1.a — Con ulteriore articolazione del medesimo motivo — espressa solo in sede argomentativa- si fa valere la violazione dell'art. 782 cod. civ. avendo rinvenuto, la Corte distrettuale, che potesse sussistere un atto di donazione anche in assenza di atto pubblico.
1.b - Il motivo, da un lato è sfornito di un quesito à sensi dell'art. 366 bis c.p.c. nella parte interessata dalla sostanziale violazione ex art. 782 c.p.c.; dall'altro è infondato in quanto la ratio decidendi posta a base della decisione era basata sull'astrattezza processuale che caratterizza il titolo di credito - al quale la Corte catanese equiparò il certificato di deposito- ed alla mancata soddisfazione dell'onere probatorio dell'esistenza di una causa accipiendi che non legittimasse la nipote dell'originaria titolare a disporre del titolo: dunque non — in positivo- sull'affermazione dell'esistenza di una donazione da parte del defunto C. o della coniuge superstite.
2 - Con il secondo motivo, connesso logicamente al primo, il vizio di motivazione come sopra esposto viene messo in relazione alla mancata prova della effettiva e legittima disponibilità del certificato di deposito da parte della contro ricorrente, dal momento che la stessa non avrebbe provato né che il C. le avesse affidato il titolo né che lo stesso fosse stato gestito per causa diversa dal rapporto di mandato intrattenuto con la zia per la riscossione periodica degli interessi.

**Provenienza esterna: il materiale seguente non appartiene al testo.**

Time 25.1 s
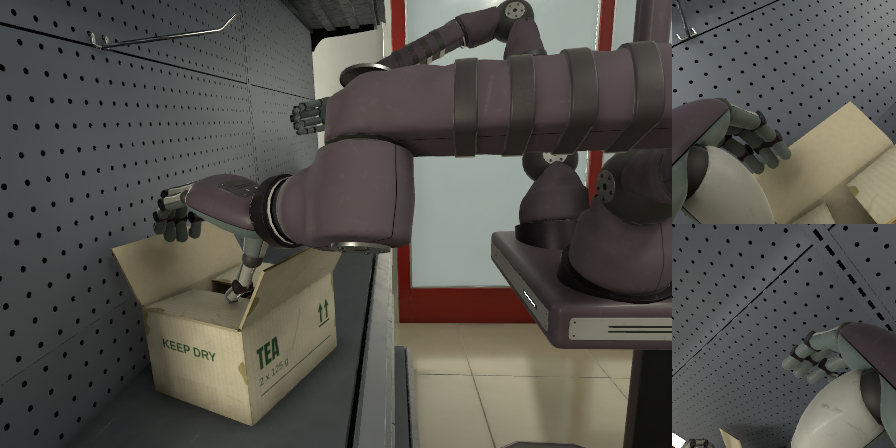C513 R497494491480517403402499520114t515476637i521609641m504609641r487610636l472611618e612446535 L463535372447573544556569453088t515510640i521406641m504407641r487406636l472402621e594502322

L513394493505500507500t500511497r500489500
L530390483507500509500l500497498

3 - Con il terzo motivo il vizio di motivazione viene rapportato alla ritenuta mancata dimostrazione che il titolo fosse stato sottratto dalla nipote, non valutando le vicende che avevano portato la stessa alla trasformazione del titolo in nominativo né la tesi sostenuta dalla allora convenuta nel costituirsi in giudizio — lamentandosi in quella sede di aver dovuto restituire il titolo trasformato in nominativo alla zia - e neppure la circostanza che il procedimento penale si era concluso con la condanna della nipote.
4 — I due motivi appaiono fondati in quanto la pretermissione, nello svolgimento argomentativo della sentenza, della descrizione e dell'analisi delle vicende che avrebbero portato la nipote a gestire in autonomia il titolo, minava la tenuta logica della motivazione che, nell'applicare i principi della inversione dell'onere della prova della titolarità del diritto incorporato nel titolo, aveva dato per accertata quella che costituiva invece la premessa minore del ragionamento, vale a dire la volontaria traditio del titolo rappresentativo da parte del titolare che, solo se positivamente verificata (superando quindi le emergenze di fatto ricavabili dai giudizi penali e la contraddittorietà tra la tesi originariamente sostenuta dalla contro ricorrente in merito alla donazione da parte del C. delle somme portate dal certificato e quella successivamente portata avanti nel corso del processo), avrebbe consentito di far beneficiare, chi aveva la materiale disponibilità dello stesso, della presunzione di titolarità delle somme o dei valori da esso rappresentati.
5 - Le spese seguono la soccombenza e vanno liquidate come da dispositivo.

P.Q.M.

La Corte accoglie il secondo ed il terzo motivo del ricorso e respinge il primo; cassa la sentenza impugnata nei limiti dei motivi accolti; rinvia alla Corte di Appello di Catania in diversa composizione, anche per la regolazione delle spese del giudizio di legittimità.